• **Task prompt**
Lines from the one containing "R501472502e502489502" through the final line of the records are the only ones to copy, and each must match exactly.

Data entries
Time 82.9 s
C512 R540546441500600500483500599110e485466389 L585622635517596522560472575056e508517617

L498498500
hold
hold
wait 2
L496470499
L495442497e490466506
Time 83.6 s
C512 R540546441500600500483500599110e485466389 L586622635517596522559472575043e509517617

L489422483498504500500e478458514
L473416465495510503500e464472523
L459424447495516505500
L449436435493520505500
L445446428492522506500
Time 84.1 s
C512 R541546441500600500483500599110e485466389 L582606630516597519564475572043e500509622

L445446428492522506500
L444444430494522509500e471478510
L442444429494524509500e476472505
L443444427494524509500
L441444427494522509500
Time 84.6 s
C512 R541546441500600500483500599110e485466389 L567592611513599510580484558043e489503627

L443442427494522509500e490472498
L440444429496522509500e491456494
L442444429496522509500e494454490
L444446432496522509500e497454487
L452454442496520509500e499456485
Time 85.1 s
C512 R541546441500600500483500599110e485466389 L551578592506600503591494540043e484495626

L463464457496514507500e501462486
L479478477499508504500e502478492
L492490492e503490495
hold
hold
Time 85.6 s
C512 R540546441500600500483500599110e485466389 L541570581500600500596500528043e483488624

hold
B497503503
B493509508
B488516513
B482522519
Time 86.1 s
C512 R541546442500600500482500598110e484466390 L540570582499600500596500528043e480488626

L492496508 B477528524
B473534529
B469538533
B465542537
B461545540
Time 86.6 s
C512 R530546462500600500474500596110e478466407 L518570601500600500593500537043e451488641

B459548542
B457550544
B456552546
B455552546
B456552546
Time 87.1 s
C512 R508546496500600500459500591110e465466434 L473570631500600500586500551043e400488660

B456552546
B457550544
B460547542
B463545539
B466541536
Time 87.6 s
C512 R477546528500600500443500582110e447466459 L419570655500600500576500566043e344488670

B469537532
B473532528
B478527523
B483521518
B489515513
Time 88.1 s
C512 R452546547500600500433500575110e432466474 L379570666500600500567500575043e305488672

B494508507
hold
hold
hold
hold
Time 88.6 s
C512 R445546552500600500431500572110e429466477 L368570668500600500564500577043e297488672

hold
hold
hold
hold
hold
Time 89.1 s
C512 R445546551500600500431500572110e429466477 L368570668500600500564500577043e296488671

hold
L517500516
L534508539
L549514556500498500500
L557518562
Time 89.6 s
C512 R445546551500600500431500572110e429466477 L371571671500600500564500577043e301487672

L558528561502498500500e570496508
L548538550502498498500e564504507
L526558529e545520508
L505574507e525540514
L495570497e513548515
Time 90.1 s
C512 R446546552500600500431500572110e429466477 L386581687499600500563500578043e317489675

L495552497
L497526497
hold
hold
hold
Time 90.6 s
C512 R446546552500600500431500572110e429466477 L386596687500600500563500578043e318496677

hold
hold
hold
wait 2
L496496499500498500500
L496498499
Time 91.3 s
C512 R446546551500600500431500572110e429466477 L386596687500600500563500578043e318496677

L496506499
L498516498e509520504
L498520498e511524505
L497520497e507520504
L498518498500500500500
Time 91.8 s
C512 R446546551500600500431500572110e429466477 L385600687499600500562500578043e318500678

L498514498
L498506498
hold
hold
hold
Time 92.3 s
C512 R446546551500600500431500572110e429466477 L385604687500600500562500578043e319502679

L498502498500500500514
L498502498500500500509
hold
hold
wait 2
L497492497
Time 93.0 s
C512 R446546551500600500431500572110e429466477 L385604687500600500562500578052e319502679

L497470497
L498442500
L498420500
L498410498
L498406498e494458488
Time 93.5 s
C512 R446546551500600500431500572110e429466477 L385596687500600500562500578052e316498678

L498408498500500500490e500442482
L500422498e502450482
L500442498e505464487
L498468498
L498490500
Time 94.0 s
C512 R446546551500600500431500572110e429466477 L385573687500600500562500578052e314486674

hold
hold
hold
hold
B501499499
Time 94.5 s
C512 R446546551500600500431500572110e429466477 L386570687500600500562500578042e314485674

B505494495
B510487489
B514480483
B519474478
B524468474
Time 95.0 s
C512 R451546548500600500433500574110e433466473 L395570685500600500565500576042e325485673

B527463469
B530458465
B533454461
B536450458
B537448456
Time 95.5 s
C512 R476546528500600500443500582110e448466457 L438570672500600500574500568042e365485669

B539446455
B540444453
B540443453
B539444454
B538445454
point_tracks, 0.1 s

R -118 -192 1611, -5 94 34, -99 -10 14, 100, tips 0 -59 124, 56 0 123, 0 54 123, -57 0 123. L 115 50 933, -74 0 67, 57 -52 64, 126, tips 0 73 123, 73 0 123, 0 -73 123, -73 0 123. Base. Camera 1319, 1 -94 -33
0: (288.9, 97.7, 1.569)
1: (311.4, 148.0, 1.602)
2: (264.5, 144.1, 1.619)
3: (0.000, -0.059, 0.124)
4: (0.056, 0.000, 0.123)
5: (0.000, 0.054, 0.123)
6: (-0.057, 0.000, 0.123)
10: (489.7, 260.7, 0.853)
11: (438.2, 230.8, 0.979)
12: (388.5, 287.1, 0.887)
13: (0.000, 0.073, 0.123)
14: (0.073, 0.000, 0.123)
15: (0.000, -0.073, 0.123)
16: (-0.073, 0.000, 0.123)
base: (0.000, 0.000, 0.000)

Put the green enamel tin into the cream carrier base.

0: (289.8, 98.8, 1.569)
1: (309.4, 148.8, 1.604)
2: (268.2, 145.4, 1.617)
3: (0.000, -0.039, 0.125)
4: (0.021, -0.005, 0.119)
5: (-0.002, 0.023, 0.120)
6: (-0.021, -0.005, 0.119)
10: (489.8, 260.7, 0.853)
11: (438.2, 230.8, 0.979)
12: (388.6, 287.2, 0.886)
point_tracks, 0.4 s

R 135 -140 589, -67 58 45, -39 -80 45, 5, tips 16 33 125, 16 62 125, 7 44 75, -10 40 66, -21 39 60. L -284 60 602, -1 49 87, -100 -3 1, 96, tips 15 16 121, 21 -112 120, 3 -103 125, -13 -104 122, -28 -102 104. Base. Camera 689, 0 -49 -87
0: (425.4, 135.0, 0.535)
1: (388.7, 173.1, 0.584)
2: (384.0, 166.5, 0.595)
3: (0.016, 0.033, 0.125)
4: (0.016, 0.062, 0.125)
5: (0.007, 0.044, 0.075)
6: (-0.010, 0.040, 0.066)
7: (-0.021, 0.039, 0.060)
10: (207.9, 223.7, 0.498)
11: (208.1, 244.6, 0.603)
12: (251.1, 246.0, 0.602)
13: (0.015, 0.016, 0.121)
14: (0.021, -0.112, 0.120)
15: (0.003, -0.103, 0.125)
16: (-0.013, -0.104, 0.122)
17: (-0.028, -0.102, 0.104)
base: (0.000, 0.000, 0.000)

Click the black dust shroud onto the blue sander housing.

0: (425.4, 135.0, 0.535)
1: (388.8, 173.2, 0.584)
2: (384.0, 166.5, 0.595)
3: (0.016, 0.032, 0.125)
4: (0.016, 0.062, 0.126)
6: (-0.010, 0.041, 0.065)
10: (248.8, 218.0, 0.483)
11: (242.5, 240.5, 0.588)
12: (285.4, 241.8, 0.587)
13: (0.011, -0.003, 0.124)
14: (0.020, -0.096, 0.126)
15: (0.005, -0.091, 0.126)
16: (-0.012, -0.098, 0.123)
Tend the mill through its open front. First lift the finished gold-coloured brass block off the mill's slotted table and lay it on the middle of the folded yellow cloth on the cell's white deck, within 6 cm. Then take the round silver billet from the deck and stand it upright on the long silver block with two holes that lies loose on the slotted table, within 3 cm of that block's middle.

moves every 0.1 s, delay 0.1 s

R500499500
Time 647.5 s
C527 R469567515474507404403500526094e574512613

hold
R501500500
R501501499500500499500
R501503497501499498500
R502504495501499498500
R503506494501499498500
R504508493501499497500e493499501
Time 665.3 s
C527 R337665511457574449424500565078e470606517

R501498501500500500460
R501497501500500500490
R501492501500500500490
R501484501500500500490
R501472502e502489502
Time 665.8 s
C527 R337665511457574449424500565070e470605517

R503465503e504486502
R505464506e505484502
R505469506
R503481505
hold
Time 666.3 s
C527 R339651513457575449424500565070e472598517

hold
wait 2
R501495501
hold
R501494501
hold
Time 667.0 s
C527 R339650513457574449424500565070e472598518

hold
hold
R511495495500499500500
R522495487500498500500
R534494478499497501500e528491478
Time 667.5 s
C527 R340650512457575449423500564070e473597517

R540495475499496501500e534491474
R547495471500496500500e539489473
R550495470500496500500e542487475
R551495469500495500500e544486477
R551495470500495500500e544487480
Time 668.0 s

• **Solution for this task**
R501472502e502489502
Time 665.8 s
C527 R337665511457574449424500565070e470605517

R503465503e504486502
R505464506e505484502
R505469506
R503481505
hold
Time 666.3 s
C527 R339651513457575449424500565070e472598517

hold
wait 2
R501495501
hold
R501494501
hold
Time 667.0 s
C527 R339650513457574449424500565070e472598518

hold
hold
R511495495500499500500
R522495487500498500500
R534494478499497501500e528491478
Time 667.5 s
C527 R340650512457575449423500564070e473597517

R540495475499496501500e534491474
R547495471500496500500e539489473
R550495470500496500500e542487475
R551495469500495500500e544486477
R551495470500495500500e544487480
Time 668.0 s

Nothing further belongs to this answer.